Diabetes data
The diabetes data set is taken from the UCI machine learning database repository at: https://archive.ics.uci.edu/ml/datasets/Pima+Indians+Diabetes [1].
Load data into R as follows:
# set the working directory
setwd("C:/STAT 897D data mining")
# comma delimited data and no header for each variable
RawData <- read.table("diabetes.data",sep = ",",header=FALSE)
In RawData, the response variable is its last column; and the remaining columns are the predictor variables.
responseY <- as.matrix(RawData[,dim(RawData)[2]])
predictorX <- as.matrix(RawData[,1:(dim(RawData)[2]-1)])
For the convenience of visualization, we take the first two principle components as the new feature variables and conduct k-means only on these two dimensional data.
The MASS package contains functions for performing linear and quadratic discriminant analysis. Both estimate the class prior probabilities by the proportion of data in each class, unless prior probabilities are specified. The code below performs LDA.
library(MASS)
model.lda <- lda(responseY ~ pc.comp1+pc.comp2)
predict()$class predicts a class label for a new sample point using an obtained model, e.g., LDA model.
predict(model.lda)$class
The classification result by LDA is shown in Figure 1. The red circles correspond to Class 1 (with diabetes), the blue circles to Class 0 (non-diabetes).

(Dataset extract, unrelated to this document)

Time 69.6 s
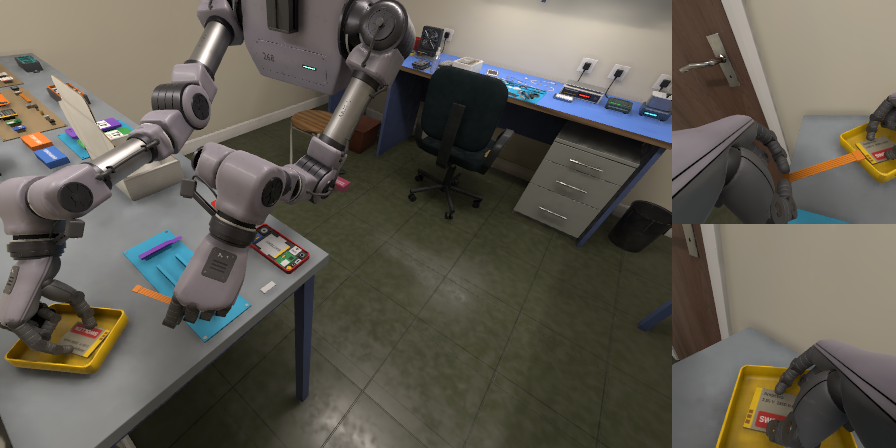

Figure 1: Classification result by LDA
Quadratic discriminant analysis does not assume homogeneity of the covariance matrices of all the class. The following code performs the QDA.
model.qda <- qda(responseY ~ pc.comp1+pc.comp2)
Again, we can use predict()$class to obtain classification result based on the estimated QDA model.
predict(model.qda)$class
The classification result by QDA is shown in Figure 2.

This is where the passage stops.